Government Schools of Design were founded from 1837 onwards in order to improve the design of British goods. Following the Great Exhibition of 1851 efforts were intensified and oriental objects were purchased for the schools teaching collections. Owen Jones, architect and Orientalism, was requested to set out key principles of design and these became not only the basis of the schools teaching but also the propositions that preface The Grammar of Ornament (1856), which is still regarded as the finest systematic study or practical sourcebook of historic world ornament.
Jones identified the need for a new and modern style that would meet the requirements of the modern world, rather than the continual re-cycling of historic styles, but saw no reason to reject the lessons of the past. Christopher Dresser, a student and later Professor at the school worked with Owen Jones on The Grammar of Ornament, as well as on the 1863 decoration of the oriental courts (Chinese, Japanese, and Indian) at the South Kensington Museum (now the Victoria and Albert Museum), advanced the search for a new style with his two publications The Art of Decorative Design 1862, and Principles of Design 1873.
Production of Aesthetic style furniture was limited to approximately the late 19th century.
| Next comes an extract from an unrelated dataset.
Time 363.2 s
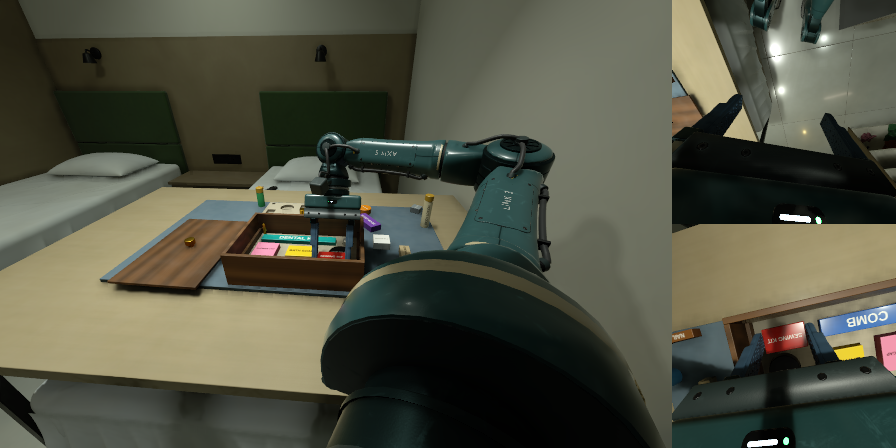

Aesthetic style furniture is characterized by several common themes:
Ebonized furniture means that the wood is painted or stained to a black ebony finish. The furniture is sometimes completely ebony-colored. More often however, there is gilding added to the carved surfaces of the feathers or stylized flowers that adorn the furniture.
As aesthetic movement decor was similar to the corresponding writing style in that it was about sensuality and nature, nature themes often appear on the furniture. A typical aesthetic feature is the gilded carved flower, or the stylized peacock feather. Colored paintings of birds or flowers are often seen. Non-ebonized aesthetic movement furniture may have realistic-looking three-dimensional-like renditions of birds or flowers carved into the wood.
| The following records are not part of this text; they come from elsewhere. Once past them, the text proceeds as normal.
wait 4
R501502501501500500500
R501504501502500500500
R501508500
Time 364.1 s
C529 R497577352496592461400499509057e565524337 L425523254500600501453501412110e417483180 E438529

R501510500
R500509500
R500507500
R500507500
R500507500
Contrasting with the ebonized-gilt furniture is use of blue and white for porcelain and china. Similar themes of peacock feathers and nature would be used in blue and white tones on dinnerware and other crockery. The blue and white design was also popular on square porcelain tiles. It is reported that Oscar Wilde used aesthetic decorations during his youth. This aspect of the movement was also satirised by Punch magazine and in Patience.
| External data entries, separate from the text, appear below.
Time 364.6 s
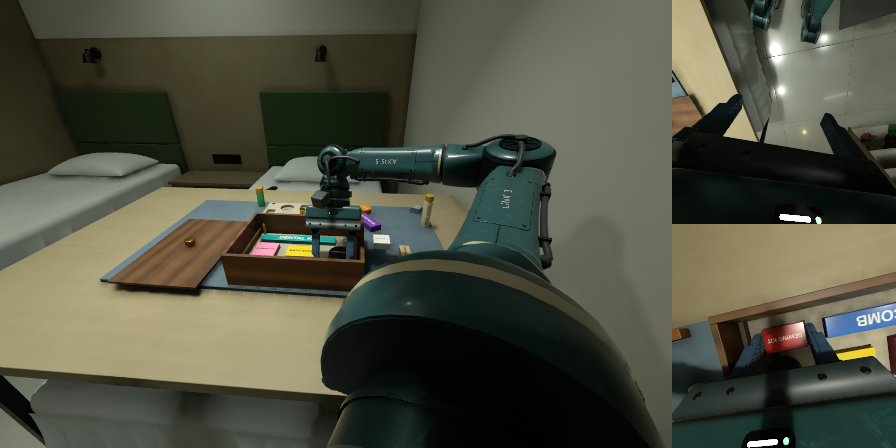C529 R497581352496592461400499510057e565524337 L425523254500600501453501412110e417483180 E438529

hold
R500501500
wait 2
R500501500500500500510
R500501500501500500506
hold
In 1882 Oscar Wilde visited Canada, where he toured the town of Woodstock, Ontario and gave a lecture on 29 May titled "The House Beautiful".O'brien (1982), p. 114. In this lecture Wilde exposited the principles of the Aesthetic Movement in decorative and applied design, also known at the time as the "Ornamental Aesthetic" style, according to which local flora and fauna were celebrated as beautiful and textured, layered ceilings were popular. An example of this can be seen in Annandale National Historic Site, located in Tillsonburg, Canada. The house was built in 1880 and decorated by Mary Ann Tillson, who happened to attend Oscar Wilde's lecture in Woodstock. Since the Aesthetic Movement was only prevalent in the decorative arts from about 1880 until about 1890, there are not many surviving examples of this particular style but one such example is 18 Stafford Terrace, London, England, which provides an insight into how the middle classes interpreted its principles. Olana, the home of Frederic Edwin Church in upstate New York, is an important example of exoticism in the Aesthetic Movement decorative arts.